Insurance company accounting is never the most straightforward of exercises, as Quinn Insurance administrators Grant Thornton are learning. The group recorded profits of €188 million last year but only after €175 million was released from reserves, following €184 million released the previous year. This means the administrators had overprovided for likely claims by a hefty €350 million-plus when the two years are added together. Claims fell significantly last year and the administrators are selling off assets rapidly, including hotels and commercial property.
Quinn, founded by Seán Quinn, entered administration in 2010 and Liberty took on its business here, but the company in administration continues to manage the run-off liabilities. The administrators are cutting costs – expenses fell by €21 million to €6 million as the business is effectively wound down. However, fees paid to Grant Thornton went up to just under €3 million, from €2.8 million the previous year.

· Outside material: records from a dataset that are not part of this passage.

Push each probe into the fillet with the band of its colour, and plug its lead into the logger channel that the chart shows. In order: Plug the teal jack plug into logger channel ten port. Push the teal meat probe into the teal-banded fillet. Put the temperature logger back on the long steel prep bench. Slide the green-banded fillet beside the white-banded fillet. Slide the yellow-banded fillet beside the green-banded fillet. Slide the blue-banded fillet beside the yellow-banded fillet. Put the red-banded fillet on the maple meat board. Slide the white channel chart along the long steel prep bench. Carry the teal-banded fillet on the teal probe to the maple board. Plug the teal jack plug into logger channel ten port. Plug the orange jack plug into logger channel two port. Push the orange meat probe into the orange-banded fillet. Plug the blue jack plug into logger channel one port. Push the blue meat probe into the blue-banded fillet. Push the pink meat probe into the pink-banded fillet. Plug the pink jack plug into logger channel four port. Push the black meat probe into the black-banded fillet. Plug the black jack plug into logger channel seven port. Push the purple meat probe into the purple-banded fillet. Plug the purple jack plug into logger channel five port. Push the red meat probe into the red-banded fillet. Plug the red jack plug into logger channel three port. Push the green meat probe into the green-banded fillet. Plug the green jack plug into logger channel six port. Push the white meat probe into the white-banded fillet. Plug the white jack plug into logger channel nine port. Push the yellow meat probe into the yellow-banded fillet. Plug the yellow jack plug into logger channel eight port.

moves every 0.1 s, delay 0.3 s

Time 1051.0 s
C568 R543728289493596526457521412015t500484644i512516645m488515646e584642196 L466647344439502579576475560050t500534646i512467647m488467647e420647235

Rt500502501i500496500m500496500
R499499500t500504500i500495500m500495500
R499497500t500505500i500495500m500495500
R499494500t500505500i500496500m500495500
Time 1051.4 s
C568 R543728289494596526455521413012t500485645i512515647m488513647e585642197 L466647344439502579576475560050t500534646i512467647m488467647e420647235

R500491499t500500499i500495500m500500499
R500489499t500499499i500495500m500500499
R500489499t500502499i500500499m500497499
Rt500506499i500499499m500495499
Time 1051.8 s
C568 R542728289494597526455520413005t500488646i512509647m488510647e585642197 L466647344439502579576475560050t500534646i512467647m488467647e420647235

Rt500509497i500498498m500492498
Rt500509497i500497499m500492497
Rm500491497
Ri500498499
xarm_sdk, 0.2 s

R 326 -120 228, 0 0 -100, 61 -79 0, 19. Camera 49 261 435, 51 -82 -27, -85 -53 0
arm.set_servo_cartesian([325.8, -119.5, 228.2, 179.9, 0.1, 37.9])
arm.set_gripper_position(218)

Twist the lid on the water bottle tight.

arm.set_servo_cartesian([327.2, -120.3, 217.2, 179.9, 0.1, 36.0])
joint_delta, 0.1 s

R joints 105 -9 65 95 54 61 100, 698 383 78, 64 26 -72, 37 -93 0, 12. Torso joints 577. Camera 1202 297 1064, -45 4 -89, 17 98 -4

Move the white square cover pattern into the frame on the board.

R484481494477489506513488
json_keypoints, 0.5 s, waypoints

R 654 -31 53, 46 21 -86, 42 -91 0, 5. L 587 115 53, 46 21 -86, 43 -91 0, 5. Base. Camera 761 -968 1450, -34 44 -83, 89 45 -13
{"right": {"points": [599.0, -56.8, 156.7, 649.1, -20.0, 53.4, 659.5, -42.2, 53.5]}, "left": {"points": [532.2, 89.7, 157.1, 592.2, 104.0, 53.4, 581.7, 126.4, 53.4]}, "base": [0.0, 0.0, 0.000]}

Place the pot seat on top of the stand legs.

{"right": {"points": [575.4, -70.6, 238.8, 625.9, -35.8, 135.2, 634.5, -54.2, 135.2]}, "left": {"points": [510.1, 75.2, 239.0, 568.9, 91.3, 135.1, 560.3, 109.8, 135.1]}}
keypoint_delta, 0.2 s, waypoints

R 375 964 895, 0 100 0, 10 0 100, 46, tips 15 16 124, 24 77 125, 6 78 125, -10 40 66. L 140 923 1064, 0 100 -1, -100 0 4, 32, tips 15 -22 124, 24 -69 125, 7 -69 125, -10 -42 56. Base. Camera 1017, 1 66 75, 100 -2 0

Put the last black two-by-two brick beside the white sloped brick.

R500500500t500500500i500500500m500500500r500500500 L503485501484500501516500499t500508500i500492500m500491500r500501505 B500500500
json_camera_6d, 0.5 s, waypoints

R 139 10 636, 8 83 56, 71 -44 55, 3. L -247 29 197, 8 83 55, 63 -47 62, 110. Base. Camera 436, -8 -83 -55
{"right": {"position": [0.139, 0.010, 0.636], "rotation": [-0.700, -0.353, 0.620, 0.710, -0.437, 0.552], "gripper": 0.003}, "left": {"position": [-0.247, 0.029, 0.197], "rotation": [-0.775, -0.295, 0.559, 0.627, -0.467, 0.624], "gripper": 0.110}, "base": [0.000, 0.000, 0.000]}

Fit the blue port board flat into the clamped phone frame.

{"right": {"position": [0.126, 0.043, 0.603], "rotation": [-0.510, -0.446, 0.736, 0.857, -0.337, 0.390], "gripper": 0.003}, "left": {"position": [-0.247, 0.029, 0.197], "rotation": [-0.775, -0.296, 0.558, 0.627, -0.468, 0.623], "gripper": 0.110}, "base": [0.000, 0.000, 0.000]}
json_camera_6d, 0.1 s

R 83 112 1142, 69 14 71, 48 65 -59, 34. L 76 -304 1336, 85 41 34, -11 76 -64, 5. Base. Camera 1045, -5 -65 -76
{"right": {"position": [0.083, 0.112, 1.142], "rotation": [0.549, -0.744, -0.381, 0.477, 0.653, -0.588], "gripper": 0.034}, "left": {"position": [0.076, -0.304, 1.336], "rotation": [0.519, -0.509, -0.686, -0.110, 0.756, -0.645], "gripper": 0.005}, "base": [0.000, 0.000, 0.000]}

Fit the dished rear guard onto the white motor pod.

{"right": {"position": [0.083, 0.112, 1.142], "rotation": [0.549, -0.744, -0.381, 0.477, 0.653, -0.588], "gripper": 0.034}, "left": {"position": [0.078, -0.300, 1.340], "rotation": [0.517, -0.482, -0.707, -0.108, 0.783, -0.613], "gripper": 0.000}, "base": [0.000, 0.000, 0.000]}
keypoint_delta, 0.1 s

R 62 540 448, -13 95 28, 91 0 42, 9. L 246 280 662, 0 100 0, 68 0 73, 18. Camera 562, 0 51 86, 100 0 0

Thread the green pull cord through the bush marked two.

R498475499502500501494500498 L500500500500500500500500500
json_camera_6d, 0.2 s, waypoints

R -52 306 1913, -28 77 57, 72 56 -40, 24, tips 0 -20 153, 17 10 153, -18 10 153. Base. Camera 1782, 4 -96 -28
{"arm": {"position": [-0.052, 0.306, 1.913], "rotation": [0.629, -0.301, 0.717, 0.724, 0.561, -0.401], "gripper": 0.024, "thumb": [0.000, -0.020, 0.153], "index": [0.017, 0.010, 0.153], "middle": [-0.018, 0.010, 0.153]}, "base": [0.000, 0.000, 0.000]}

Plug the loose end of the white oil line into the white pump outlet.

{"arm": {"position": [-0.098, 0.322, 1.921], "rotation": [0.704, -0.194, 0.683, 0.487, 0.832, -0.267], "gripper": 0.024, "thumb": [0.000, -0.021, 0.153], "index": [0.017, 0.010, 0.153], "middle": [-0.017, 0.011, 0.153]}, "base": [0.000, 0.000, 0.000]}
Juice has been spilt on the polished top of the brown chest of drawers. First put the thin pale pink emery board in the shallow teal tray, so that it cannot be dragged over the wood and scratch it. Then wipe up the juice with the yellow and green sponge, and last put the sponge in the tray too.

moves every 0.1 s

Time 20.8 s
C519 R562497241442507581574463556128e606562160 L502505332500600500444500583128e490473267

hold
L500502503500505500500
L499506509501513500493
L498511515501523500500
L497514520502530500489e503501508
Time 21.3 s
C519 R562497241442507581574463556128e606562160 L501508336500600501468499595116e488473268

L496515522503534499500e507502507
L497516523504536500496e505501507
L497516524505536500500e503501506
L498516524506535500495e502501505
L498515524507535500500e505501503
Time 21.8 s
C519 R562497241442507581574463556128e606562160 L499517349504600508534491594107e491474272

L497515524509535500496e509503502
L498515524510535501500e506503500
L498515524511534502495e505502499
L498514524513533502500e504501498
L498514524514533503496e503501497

The joint liquidators still expect the call on the Insurance Compensation Fund from the Quinn collapse to be in the €1 billion to €1.3 billion range. The slow realisation of the scale of the hole was a matter of some exasperation to Minister for Finance Michael Noonan at the time. However, the administrators had warned that in a worst-case scenario the cost would could reach €1.65 billion. This is not now seen as likely. Still, we will all be paying for it via the insurance levy for some years to come.
Of course the big action here now springs from the decision of Grant Thornton to sue PWC, Quinn Insurance’s former auditors, for alleged shortcomings in its audit, claiming damages of up to €1 billion. PWC has said it will strenuously defend the action which, while taken in 2013, is still wending its way through preliminary hearings.